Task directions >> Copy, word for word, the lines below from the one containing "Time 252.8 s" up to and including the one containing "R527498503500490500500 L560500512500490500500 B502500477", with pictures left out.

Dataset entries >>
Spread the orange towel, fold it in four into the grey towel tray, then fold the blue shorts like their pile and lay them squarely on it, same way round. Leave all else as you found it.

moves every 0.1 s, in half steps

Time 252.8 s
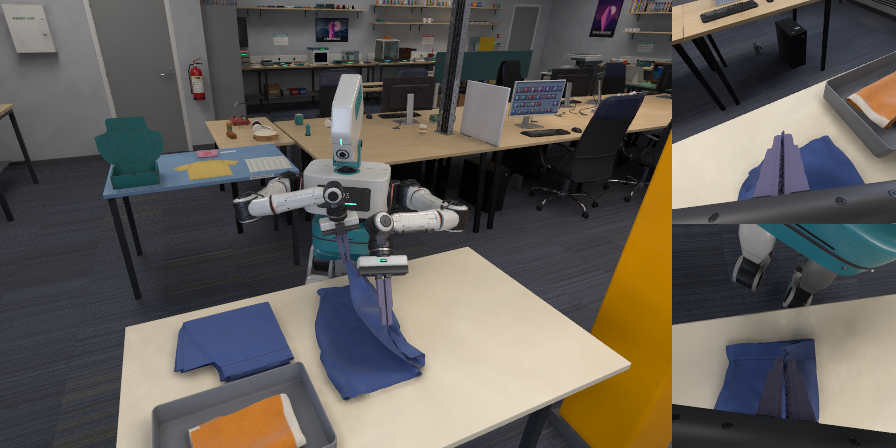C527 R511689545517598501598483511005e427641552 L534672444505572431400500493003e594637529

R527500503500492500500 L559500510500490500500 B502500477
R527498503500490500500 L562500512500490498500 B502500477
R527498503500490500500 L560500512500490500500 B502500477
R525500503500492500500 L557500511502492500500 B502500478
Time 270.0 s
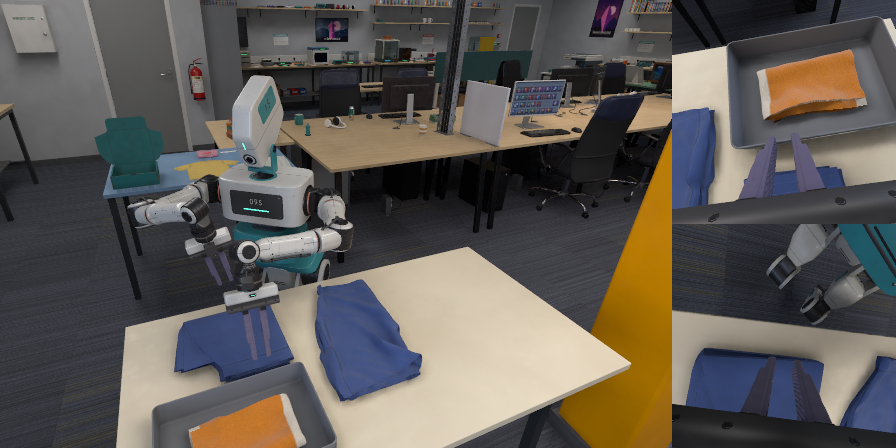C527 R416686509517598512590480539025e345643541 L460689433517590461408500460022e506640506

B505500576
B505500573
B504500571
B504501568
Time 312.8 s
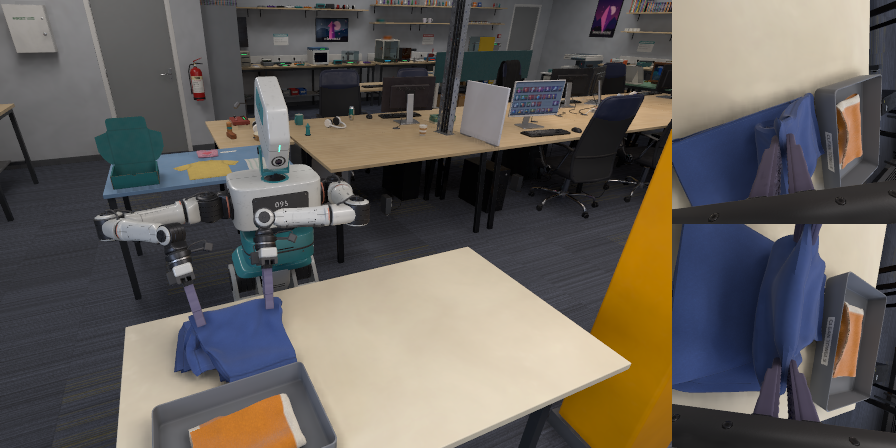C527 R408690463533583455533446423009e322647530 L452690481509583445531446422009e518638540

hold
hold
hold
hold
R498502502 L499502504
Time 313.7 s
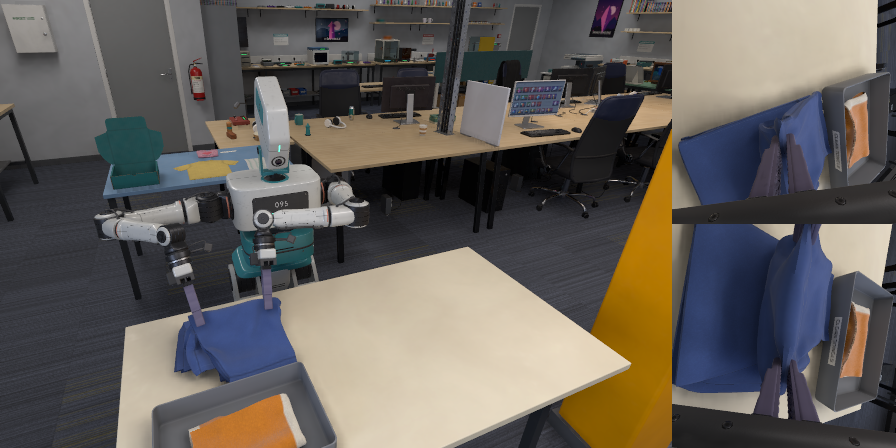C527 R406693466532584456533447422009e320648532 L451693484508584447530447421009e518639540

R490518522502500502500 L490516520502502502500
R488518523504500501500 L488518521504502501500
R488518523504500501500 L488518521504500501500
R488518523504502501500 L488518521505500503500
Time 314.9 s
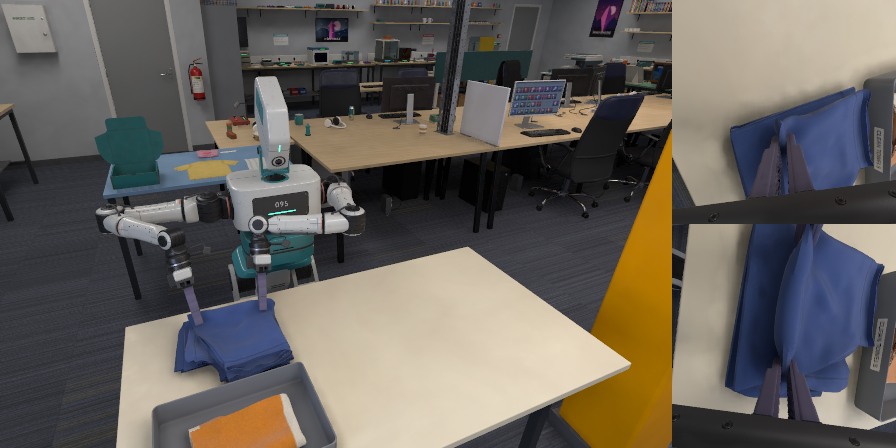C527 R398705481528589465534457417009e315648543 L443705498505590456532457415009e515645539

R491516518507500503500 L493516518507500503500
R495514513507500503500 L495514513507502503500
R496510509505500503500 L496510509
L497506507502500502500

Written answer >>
Time 252.8 s
C527 R511689545517598501598483511005e427641552 L534672444505572431400500493003e594637529

R527500503500492500500 L559500510500490500500 B502500477
R527498503500490500500 L562500512500490498500 B502500477
R527498503500490500500 L560500512500490500500 B502500477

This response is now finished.